Avevano preso la motocicletta di Hibari e Reborn aveva acconsentito a portare, in un secondo momento, la roba di Tsuna nel suo appartamento. Tsuna urlò per tutto il viaggio, aggrappandosi saldamente al guardiano.
Mai più”, giurò a se stesso. Non sapendo cosa aspettarsi, Tsuna inciampò nei gradini che portavano all’appartamento di Hibari: il ragazzo si voltò giusto in tempo per vederlo crollare a terra.
Irritato dalla sua goffaggine, ancora più devastante del solito, decise che portare Tsuna sarebbe stato un modo molto più rapido ed efficiente di raggiungere il suo appartamento.

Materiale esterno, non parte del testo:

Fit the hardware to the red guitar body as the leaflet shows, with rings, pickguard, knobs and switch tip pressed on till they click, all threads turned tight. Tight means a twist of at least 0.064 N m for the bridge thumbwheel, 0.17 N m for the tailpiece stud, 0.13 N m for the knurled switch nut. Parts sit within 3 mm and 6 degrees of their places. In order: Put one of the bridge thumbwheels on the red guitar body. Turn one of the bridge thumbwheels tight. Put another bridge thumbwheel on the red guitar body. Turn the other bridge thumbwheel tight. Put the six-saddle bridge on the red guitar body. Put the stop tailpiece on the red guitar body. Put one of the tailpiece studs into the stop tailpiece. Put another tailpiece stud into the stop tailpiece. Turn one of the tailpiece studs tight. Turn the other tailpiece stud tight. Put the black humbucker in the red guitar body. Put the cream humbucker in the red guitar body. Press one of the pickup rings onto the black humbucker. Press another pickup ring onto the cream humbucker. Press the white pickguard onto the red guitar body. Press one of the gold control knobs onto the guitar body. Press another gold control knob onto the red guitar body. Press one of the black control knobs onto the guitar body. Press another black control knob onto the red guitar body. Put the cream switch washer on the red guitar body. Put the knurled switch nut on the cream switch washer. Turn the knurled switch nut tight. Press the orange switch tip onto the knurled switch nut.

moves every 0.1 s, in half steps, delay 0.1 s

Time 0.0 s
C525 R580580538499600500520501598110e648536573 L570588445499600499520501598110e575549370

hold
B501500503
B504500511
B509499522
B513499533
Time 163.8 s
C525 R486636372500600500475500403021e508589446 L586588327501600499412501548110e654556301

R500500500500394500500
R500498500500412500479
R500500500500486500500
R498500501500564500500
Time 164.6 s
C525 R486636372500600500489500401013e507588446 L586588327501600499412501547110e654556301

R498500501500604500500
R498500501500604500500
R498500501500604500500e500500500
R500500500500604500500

Tsuna gridò quando sentì qualcosa sollevarlo da terra, prendendolo per la vita e le gambe. Le sue mani incontrarono una superficie liscia e dura ed i suoi piedi dondolarono nell’aria. Il suo voltò si colorì improvvisamente, non appena comprese che Hibari lo aveva preso in braccio. Voleva protestare, ma prima che potesse aprire bocca, Tsuna venne gettato bruscamente sul pavimento con un tonfo soffocato, mentre Hibari cercava in tasca le chiavi per aprire la porta.
Tsuna gemette, venendo trascinato per l’appartamento, picchiando contro ogni cosa. Si sedette sul pavimento e sentì Hibari muoversi intorno a lui: ancora a bocconi, Tsuna percepì, più che mai sorpreso, il guardiano togliergli le scarpe.
“Hi-Hibari-san!”, balbettò Tsuna, sentendo il ragazzo caricarselo su una spalla. Prima che una sola protesta potesse uscire dalle sue labbra, lo stesso Hibari si fermò bruscamente e Tsuna quasi scivolò giù da quelle spalle forti, non appena il ragazzo corvino allentò un poco la presa su di lui. Un silenzio sinistro era caduto sui due.
“Hibari-san?”, squittì Tsuna. Immediatamente, venne scaraventato su una superficie morbida, sulla quale rimbalzò per un po’, prima di sentire una porta chiudersi di scatto seguita da un silenzio assordate.
Tsuna si sedette su qualsiasi cosa Hibari lo avesse lanciato ed aspettò pazientemente che cosa dovesse ancora succedere. Era passato già più di un minuto, ma, ancora, non c’erano segni di movimento e Tsuna iniziò ad innervosirsi.
Passò un altro minuto, ma ancora niente. Tsuna stava iniziando a disperarsi e la sua sanità mentale era in equilibrio piuttosto precario. Dimenticando la sua paura iniziale per Hibari, chiamò timidamente: “C’è nessuno in casa? Hibari-san?”.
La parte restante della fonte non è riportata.